Por eso, afirma Juan Pablo II, «el amor patriótico es un valor a cultivar», pero amando a la vez «a toda la familia humana y evitando las manifestaciones patológicas que se dan cuando el sentido de pertenencia asume tonos de autoexaltación y de exclusión de la diversidad, desarrollándose en formas nacionalistas, racistas y xenófobas».

Además de saber apreciar los valores de la propia cultura, de otro lado, dice el Papa, «es preciso tomar conciencia de que cada cultura, siendo un producto típicamente humano e históricamente condicionado, también implica necesariamente unos límites. Para que el sentido de pertenencia cultural no se transforme en cerrazón, un antídoto eficaz es el conocimiento sereno, no condicionado por prejuicios negativos, de las otras culturas. Por lo demás, en un análisis atento y riguroso, frecuentemente las culturas muestran, por encima de sus manifestaciones más externas, elementos comunes significativos».

Si preocupante es el cierre de una cultura a cualquier influjo externo, no es menos arriesgada -advierte Juan Pablo II- «la servil aceptación» de «modelos culturales del mundo occidental que, ya desconectados de su ambiente cristiano, se inspiran en una concepción secularizada y prácticamente atea de la vida y en formas de individualismo radical. Se trata de un fenómeno de vastas proporciones, sostenido por poderosas campañas de los medios de comunicación social, que tienden a proponer estilos de vida, proyectos sociales y económicos y, en definitiva, una visión general de la realidad que erosiona internamente organizaciones culturales distintas y civilizaciones nobilísimas».

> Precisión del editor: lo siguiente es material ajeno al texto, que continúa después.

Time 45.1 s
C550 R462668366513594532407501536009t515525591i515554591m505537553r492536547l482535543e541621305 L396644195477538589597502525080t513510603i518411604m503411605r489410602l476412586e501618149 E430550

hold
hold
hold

La integración cultural de los inmigrantes

El diálogo entre las culturas se pone a prueba también ante el fenómeno de las migraciones. Aquí el Papa aborda cuestiones que hoy son motivo de debate en los países de inmigración. ¿Hasta qué punto hay que respetar las peculiaridades culturales de los inmigrantes y, a su vez, con qué actitud deben integrarse estos? «Las características culturales que los emigrantes llevan consigo han de ser respetadas y acogidas en la medida en que no se contraponen a los valores éticos universales, ínsitos en la ley natural, y a los derechos humanos fundamentales».

«Más difícil es -reconoce el Papa- determinar hasta dónde llega el derecho de los emigrantes al reconocimiento jurídico público de sus manifestaciones culturales específicas, cuando estas no se acomodan fácilmente a las costumbres de la mayoría de los ciudadanos». Habida cuenta de la importancia que tiene el aprecio a la cultura característica de un territorio, «puede considerarse plausible una orientación que tienda a garantizar en un determinado territorio un cierto ‘equilibrio cultural’, en correspondencia con la cultura predominante que lo ha caracterizado; un equilibrio que, aunque siempre abierto a las minorías y al respeto de sus derechos fundamentales, permita la permanencia y el desarrollo de una determinada ‘fisonomía cultural'» (lengua, tradiciones, valores) que se asocian a la experiencia de la nación.

El documento se refiere más adelante a un temor, el de perder la propia identidad. «En realidad, una cultura, en la medida en que es realmente vital, no tiene motivos para temer ser dominada, de igual manera que ninguna ley podrá mantenerla viva si ha muerto en el alma de un pueblo. Por lo demás, en el plano del diálogo entre las culturas, no se puede impedir a uno que proponga a otro los valores en que cree, con tal que se haga de manera respetuosa de la libertad y de la conciencia de las personas».